In its May-June 2012 issue, Adbusters magazine analyzed the reasons for this astonishingly high change of sides of young students who originally set out to expand their intellectual perspective in a pluralistic and un-dogmatic environment. What is offered them in the most influential introductory course of the world in economics – Economics 10 – is a one-sided market-radical catechism under the mask of supposed objectivity and ideological neutrality. Gregory Mankiw’s “Principles of Economics” – still an international bestseller among specialist books on economics – is the basis of this course that is required not only for beginning economists. Mankiw was part of George W. Bush’s team of advisors and is today Romney’s chief political-economic advisor.

In this connection, it should be recalled that economic prophets like Mankiw and professor of economics Clayton Christiansen (the latter a Mormon like Romney) also teaching at Harvard University regarded the collapse of the capitalist financial system of 2008 as impossible although the signs were clear long before. Charles Ferguson’s excellent documentary film “Inside Job” shows in detail how this school of market-radical neoliberal economists dominant since the late 1970s did not foresee the implosion of the capitalist financial system despite all the warnings of leftist economists and bears great joint-responsibility for the crash through their misguided recommendations and prescriptions. Their ideological blinders blocked their view of reality. As a result, gigantic assets created mainly by wage-earners were destroyed – over twelve trillion dollars in the US alone. At the end, the financial industry had to be bailed out by the state – by average taxpayers – from the insolvency of its own making.
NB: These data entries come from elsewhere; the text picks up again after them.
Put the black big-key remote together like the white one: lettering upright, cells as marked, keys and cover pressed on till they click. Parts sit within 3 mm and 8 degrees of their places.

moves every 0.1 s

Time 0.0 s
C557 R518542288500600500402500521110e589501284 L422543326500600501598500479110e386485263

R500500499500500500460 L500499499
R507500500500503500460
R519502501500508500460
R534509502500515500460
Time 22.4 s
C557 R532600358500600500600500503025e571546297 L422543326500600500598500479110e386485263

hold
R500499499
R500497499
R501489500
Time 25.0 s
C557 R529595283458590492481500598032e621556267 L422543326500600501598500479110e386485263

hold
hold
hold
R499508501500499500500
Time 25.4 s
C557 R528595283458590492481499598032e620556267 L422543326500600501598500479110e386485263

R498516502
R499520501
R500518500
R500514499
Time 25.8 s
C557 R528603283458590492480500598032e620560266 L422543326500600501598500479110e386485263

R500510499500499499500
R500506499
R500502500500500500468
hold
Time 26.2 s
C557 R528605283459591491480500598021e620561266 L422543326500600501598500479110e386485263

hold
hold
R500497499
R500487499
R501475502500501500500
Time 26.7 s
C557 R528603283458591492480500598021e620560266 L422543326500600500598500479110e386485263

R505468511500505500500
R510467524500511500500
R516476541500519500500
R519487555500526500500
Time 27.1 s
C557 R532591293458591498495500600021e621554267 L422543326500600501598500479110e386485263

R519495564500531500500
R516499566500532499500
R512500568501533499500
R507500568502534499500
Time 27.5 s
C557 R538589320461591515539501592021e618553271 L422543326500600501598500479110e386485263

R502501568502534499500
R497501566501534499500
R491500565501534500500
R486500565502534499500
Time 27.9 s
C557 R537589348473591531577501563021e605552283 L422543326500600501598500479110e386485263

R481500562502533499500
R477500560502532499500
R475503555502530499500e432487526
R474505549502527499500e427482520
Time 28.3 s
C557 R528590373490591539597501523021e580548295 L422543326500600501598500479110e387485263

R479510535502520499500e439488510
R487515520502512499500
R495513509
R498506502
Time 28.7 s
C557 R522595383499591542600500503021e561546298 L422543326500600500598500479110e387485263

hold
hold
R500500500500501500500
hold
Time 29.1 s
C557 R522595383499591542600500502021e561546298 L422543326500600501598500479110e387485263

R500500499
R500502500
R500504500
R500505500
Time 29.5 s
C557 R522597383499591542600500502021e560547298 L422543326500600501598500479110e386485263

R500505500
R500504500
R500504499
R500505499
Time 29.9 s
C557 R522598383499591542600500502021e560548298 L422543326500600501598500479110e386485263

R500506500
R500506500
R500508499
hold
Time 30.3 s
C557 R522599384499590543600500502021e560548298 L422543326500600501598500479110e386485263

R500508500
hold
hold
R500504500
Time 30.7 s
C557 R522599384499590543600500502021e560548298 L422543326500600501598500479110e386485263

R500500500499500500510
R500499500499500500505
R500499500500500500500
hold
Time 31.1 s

Romney’s view of the world is marked by these market-radical ideologues of the school of Friedman, Mankiw and Christensen. Therefore his economic agenda is like a dance on the volcano.

It is high time for responsible-minded economists to say this with all resoluteness. In this connection, the events of November 2, 2011 at Harvard University could be a hopeful sign for an overdue paradigm change. On that day, first semester students Rachel J. Sandalow-Ash and Gabriel H. Bayard organized a demonstration in Mankiw’s Economics 10 class. They left the auditorium with seventy other students. With this gesture, they protested against the ideological one-sidedness of the lectures, against the increasing connection of the personnel of Harvard with the American financial system and all its problematic excesses and against the fact that Harvard’s economists compromise their scholarly expertise when they sit simultaneously on the boards of directors and advisory groups of large corporations and personally profit from this activity. This creates a dangerous conflict of interests. The personification of this would be Romney, the Wall Street man in the White House.